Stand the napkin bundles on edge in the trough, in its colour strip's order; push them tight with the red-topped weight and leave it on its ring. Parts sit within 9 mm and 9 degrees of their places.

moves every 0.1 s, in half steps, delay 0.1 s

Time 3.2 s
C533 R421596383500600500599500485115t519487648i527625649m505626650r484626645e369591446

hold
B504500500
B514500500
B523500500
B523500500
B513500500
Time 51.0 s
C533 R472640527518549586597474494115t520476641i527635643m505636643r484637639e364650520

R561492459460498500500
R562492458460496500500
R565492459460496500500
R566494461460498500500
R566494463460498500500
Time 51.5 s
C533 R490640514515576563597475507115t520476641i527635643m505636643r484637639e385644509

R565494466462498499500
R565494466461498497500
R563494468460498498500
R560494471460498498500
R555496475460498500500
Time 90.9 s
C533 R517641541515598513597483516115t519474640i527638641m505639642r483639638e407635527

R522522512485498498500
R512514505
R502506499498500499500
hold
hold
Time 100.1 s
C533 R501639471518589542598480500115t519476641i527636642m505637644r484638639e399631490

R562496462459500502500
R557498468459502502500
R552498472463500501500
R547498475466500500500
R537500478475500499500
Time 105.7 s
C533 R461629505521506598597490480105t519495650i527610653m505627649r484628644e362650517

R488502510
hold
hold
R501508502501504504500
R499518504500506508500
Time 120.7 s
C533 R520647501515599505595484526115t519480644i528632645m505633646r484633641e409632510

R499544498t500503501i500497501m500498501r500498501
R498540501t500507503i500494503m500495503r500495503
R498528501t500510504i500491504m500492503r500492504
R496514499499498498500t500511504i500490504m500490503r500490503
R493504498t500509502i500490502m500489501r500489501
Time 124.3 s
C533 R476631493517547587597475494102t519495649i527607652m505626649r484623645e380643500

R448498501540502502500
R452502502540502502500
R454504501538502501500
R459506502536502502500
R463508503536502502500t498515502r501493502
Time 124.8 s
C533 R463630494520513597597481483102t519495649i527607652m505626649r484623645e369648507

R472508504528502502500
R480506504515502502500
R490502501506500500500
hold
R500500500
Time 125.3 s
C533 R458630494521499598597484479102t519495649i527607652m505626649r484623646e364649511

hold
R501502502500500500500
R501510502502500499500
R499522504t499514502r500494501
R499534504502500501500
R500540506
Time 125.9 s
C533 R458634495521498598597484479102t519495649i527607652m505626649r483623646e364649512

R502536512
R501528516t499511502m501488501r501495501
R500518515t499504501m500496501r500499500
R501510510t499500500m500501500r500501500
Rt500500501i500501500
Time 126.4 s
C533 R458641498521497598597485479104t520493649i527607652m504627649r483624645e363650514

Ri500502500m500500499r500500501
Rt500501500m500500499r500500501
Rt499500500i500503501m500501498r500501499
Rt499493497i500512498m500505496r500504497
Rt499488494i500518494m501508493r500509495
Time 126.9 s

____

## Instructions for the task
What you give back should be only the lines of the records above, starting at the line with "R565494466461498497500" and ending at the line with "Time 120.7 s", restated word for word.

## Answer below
R565494466461498497500
R563494468460498498500
R560494471460498498500
R555496475460498500500
Time 90.9 s
C533 R517641541515598513597483516115t519474640i527638641m505639642r483639638e407635527

R522522512485498498500
R512514505
R502506499498500499500
hold
hold
Time 100.1 s
C533 R501639471518589542598480500115t519476641i527636642m505637644r484638639e399631490

R562496462459500502500
R557498468459502502500
R552498472463500501500
R547498475466500500500
R537500478475500499500
Time 105.7 s
C533 R461629505521506598597490480105t519495650i527610653m505627649r484628644e362650517

R488502510
hold
hold
R501508502501504504500
R499518504500506508500
Time 120.7 s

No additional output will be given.